Serving Clovis, Portales and the Surrounding Communities

Clovis hospital has doctor shortage

If you dropped 20 new general practice physicians into Clovis’ pool of patients, they would hardly make a ripple.

That was how Plains Regional Medical Center’s new administrator Brian S. Bentley described the city’s physician shortage recently. And it’s not just GPs that the city needs, he said.

“Clovis probably has never had enough doctors to begin with, but right now we are probably 40 to 50 physicians short — of all kinds,” he said.

The physician shortage is a nationwide problem, Bentley said, brought on by a number of factors, including the expense to universities of training doctors, a cut in government funding for residency programs and barriers to the immigration of foreign doctors since Sept. 11. But Clovis has suffered losses recently that have sharpened its local crisis.

“We’ve had two cardiologists and two surgeons leave, and an orthopedic surgeon who died suddenly,” Bentley said.

Traditionally, hospitals have not participated in communities’ recruitment process, but, recognizing the need in Clovis, Plains Regional Medical Center has stepped into the effort in a big way, Bentley said.

“We’ll probably spend $2 million in recruiting costs and helping physicians with start up costs in the next year,” he said.

Currently, Plains Regional has hired a recruiter to find a new orthopedist for Clovis, and another to find an invasive cardiologist — “We need three in the community,” Bentley said.

The hospital also is looking for another pediatrician. It has four now, but they are all “very busy,” he said.

It has a commitment to come to Clovis from a new critical care doctor, a verbal commitment from an anesthesiologist and a surgeon, and is in the process of recruiting a family practitioner, Bentley said.

Gayla Brumfield, who has served on the hospital’s board for eight years and been involved in physican recruitment for most of that time, said the kind of support new physicians need is growing in Clovis.

“In the past, the environment was such that it was harder to get money for equipment that was needed. Presbyterian (Medical Group) is more cooperative now, quicker to respond to physicians’ needs. The process is better,” she said.

“Also, a lot of physicians might not have been as supportive as they could have been to new physicians. They are more supportive now. I think they’re seeing that there is a lot more room for other doctors in the community; plus, they’re exhausted. The number of patients everyone is seeing is so great,” she said.

Bentley said Plains Regional Medical Center has recognized that, in order to attract doctors, the community has to offer them the kinds of practice style they are looking for.

For doctors interested in working in a group, Plains Regional offers membership in the Presbyterian Medical Group. It will help a doctor start a private practice or help him or her find a private group. Finally, Plains Regional is interested in employing some doctors directly in the hospital and in its emergency room, he said.
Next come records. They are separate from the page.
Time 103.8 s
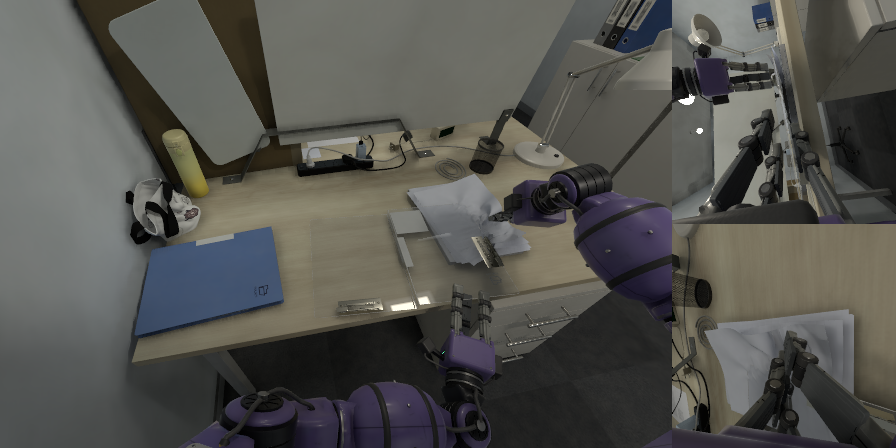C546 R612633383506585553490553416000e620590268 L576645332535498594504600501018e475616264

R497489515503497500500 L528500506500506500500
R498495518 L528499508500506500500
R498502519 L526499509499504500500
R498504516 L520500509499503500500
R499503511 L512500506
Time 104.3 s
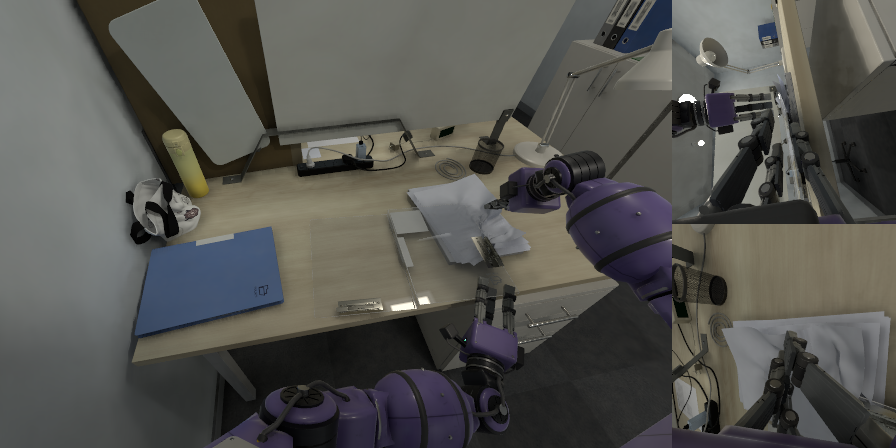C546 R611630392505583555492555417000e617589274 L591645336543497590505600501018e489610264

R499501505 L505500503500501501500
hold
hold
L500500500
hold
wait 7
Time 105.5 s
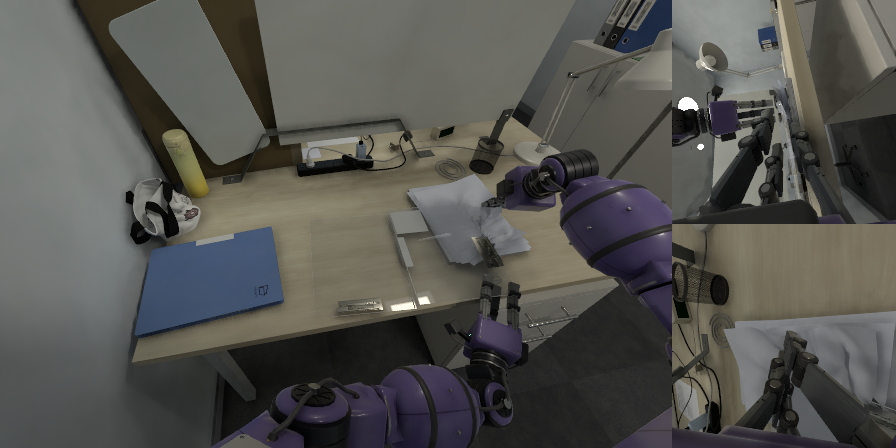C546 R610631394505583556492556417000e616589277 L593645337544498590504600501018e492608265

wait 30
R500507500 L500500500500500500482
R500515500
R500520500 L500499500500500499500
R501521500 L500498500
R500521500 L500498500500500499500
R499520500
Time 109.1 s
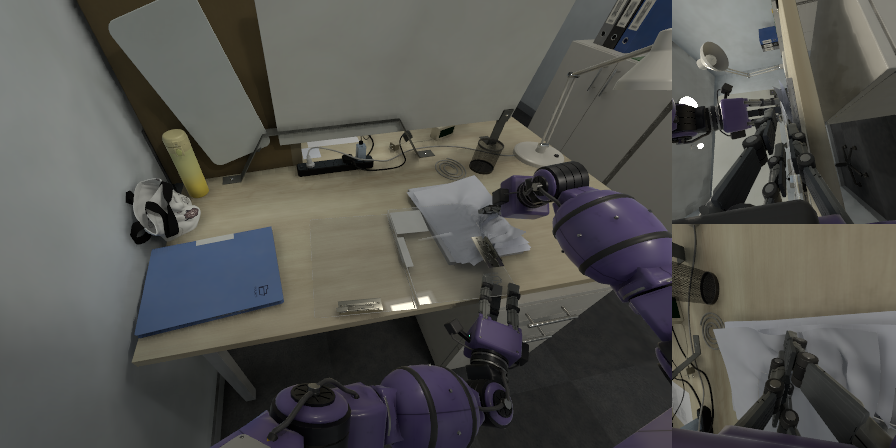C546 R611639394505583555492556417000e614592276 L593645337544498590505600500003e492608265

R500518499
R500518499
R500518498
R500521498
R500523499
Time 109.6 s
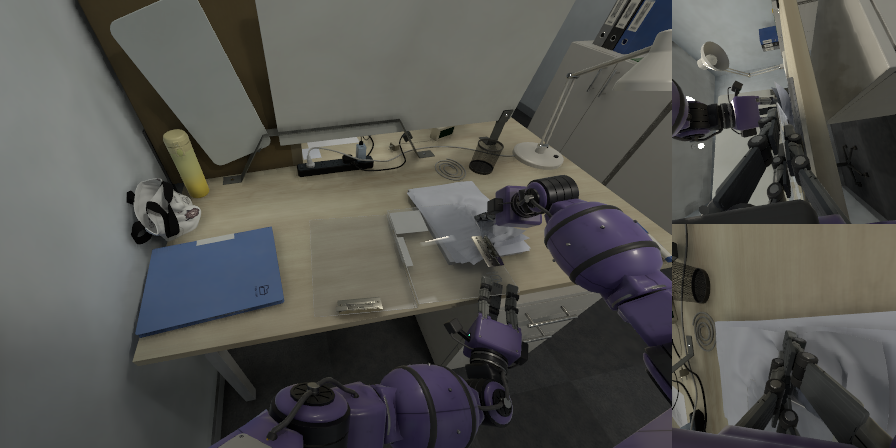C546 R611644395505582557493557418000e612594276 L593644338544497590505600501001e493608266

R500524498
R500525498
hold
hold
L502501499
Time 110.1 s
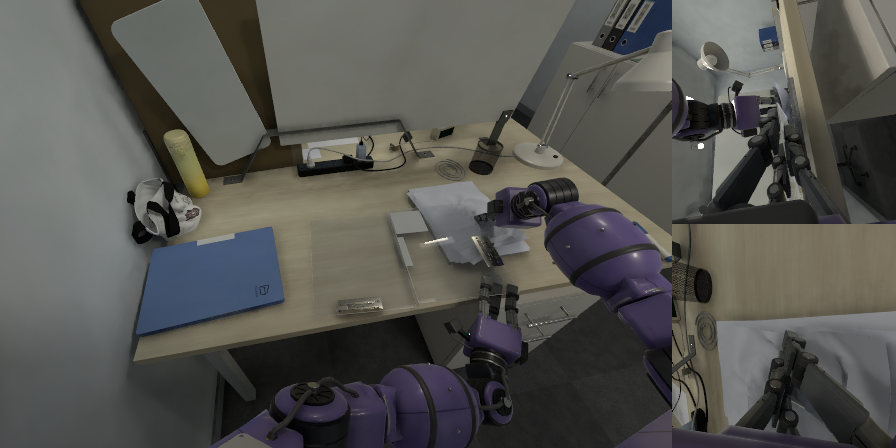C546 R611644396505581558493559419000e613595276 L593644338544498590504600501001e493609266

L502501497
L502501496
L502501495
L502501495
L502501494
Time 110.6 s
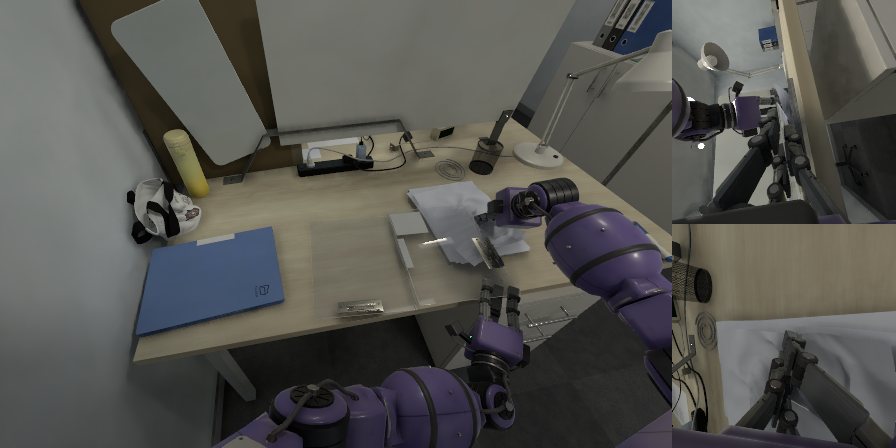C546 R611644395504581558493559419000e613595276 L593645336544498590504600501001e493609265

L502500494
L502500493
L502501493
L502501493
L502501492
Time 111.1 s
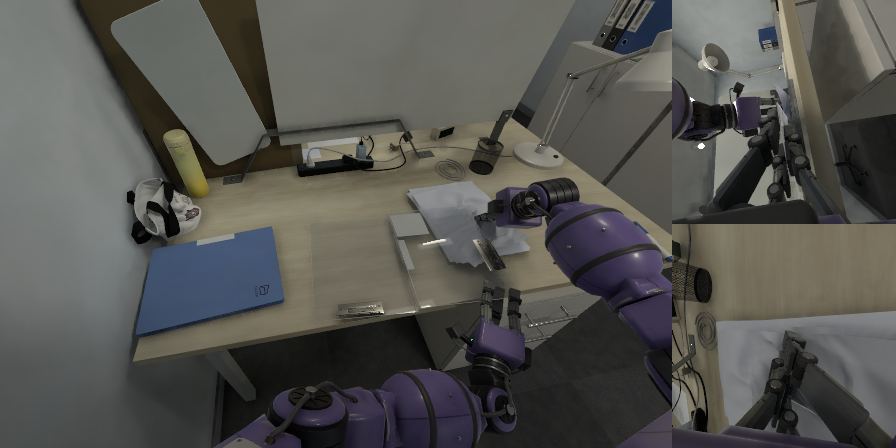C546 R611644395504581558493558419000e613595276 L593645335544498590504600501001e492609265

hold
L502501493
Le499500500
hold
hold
“We will help them find the practice style of their choice,” Bentley said.

Keeping doctors once they have been recruited here is another part of the battle, he said.

“It really is a national competition. Once they start, they get calls nationwide: ‘Wouldn’t you like to work in Pennsylvania, in Washington state, in Florida?’ You can’t interfere with current doctors’ practices either, because they might look for greener grass,” he said.

Embracing diversity in the community helps make the job of recruiting and retaining doctors easier, he said.

“Suppose you’re interviewing an extremely intelligent and highly qualified candidate from an Indian background and they ask you if there’s a good vegetarian restaurant in town? Also, physicians looking to set up new practices are, as a group, young. They’re likely to look for things that might not be important to the rest of us — like high-speed Internet service,” he said.

“Some of the growth that’s occurring now is good, because it reasures them that they’re not coming to a town that’s going to dry out from under them,” he said.